Is this freedom? Is this the small government you laud? Is this freedom from religious persecution when the government forces everyone to conform to evangelical Christian morals?

Maybe this will all fall on deaf ears, but at least I can rest in the knowledge that I have not remained silent while my rights were stripped away.

12 responses to “My Voice”

  1. Well said! Thank you for sharing this!

    1. Thank you for taking the time to read it, Becky!

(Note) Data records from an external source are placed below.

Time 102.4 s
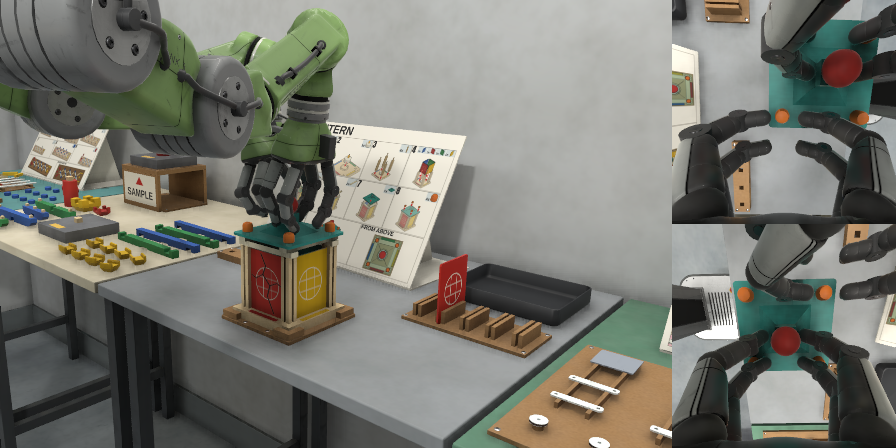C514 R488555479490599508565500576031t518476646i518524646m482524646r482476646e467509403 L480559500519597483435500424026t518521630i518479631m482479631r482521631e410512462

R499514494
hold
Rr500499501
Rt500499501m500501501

  2. Thank you soo much for your well thought out and well constructed thoughts. I have been too emotional in the wake of the SCOTUS decision to express anything. I would add that the current justices have disgraced the whole court. We not longer have a legal system we have political hacks impersonating the wise and venerable impartial “adults in the room” that I grew up believing in as guardians of our democracy. I would also urge you to do one more thing above and beyond your written words. Michelle Obama has a movement. Consider going to We all Vote and participating in helping to register voters and drive people to the polls.

    1. It has been very emotional here as well. Things are scary right now, and the brokenness in the system is so disheartening. Thank you for your kind words and encouragement.

  3. BRAVO!!!!👏👏👏👏👏👏👏 Thank you for standing up strong and speaking the bold truth that so many others do not want to.

    1. Thank you, Jen <3

  4. I find this commentary most compelling! Thank you for your courage in sharing it! Thank you!! It is hard to stay apolitical when the stakes are so terribly high. You may take flack from this, but if you do, that’s the price you pay for courage. Not everyone likes to hear the truth!

    1. Thank you, David. Your encouragement and praise mean so much to me!

  5. I was trying to put my feelings into words just the other day and now you, dear friend, have did it for me. I am a 65 year old woman well beyond having a child. My husband, Ron’s mother had a botched abortion and bled out in St. Louis back in 1945. She left him at 2 years old. Women will die. Families will be ripped up. This is a terrible way to preach Loving your neighbor. Christianity has been hijacked by a Loud group and now all Christ Lovers are branded. I do not want the government in charge of my sister’s bodies. Lord help us!

    1. I’m so sorry your husband lost his mother that way, Cherie. I fear such tragedies are going to become all too common in the coming months.

  6. Your commentary shows great maturity and heart. Thank you for sharing.

    1. Thank you, Vickie. It’s such a complex and issue, it’s inevitable that some angles get overlooked in the discourse and feelings get hurt, but no progress will be made if we don’t behave like adults. Thank you for reading.